Secondly, patient engagement is critical. Not infrequently I find that patients who I have spent time discussing the critical utility of blood tests to, and have walked to the neighbouring pathology collection centre myself, still do not have those blood tests done. Our patients will not always do exactly as they are told, especially when diverse backgrounds are in play. As we have seen in the wake of Shane Warne’s death and the flood of cardiovascular checks that have flowed on, patients often need the right motivation to act. Our patients, who frequently believe their arthritis stops at their joints, rarely appreciate their cardiovascular risks, even as the general population gets engaged by effective health promotion with simple and consistent messaging. Perhaps we need our own campaigns, using all the tools of health promotion.

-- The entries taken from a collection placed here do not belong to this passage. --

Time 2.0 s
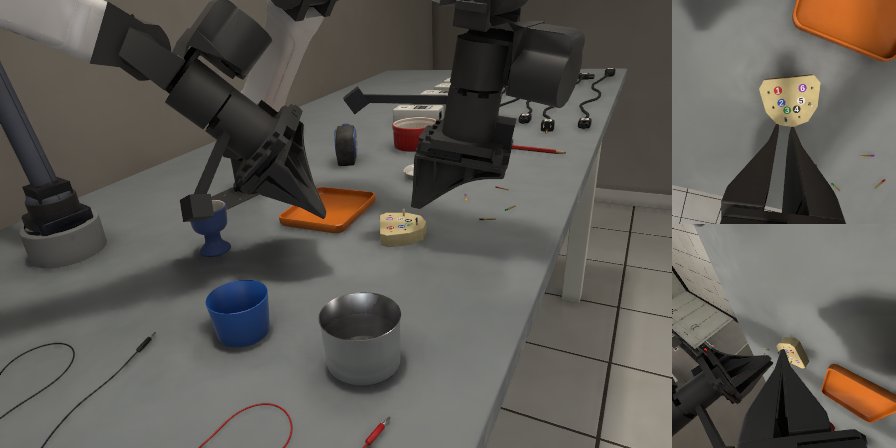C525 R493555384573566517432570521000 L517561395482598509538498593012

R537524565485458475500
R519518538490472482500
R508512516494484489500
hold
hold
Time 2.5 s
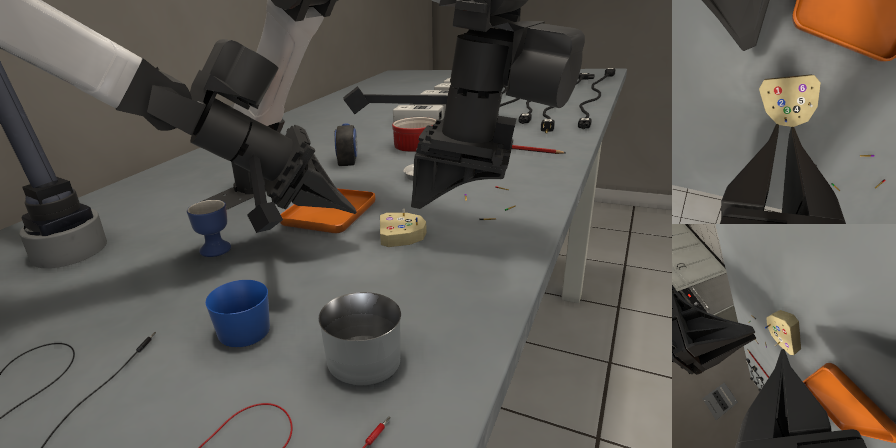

Finally, our information systems, their linkages, and our capacity to communicate with them are failing. When the winter booster was announced by the government in the face of a covid wave, how did you generate a list of all the patients eligible, and let them know rapidly that they were? How did you message those eligible for antivirals to tell them that they were, without spamming others? I had no easy way at all, and most of us would have been limited to getting a list of patients on a certain medicine – no real capacity to filter on the basis of their vaccination status, or laboratory tests, or comorbidities. In an era where my supermarket, bank and telco have me profiled in excruciating detail and have no difficulty in targeting communications to me, we theoretically have access to far more intimate detail but have no way of harnessing it. Systems can do better.

Individual responsibility might be part of it, but pragmatically we can’t navigate a rapidly changing, complex world without better systems, built on the lessons of covid. If we fail to take this opportunity that covid has opened up, then the fallibilities of our stretched workflows will mean we accept worse for our patients.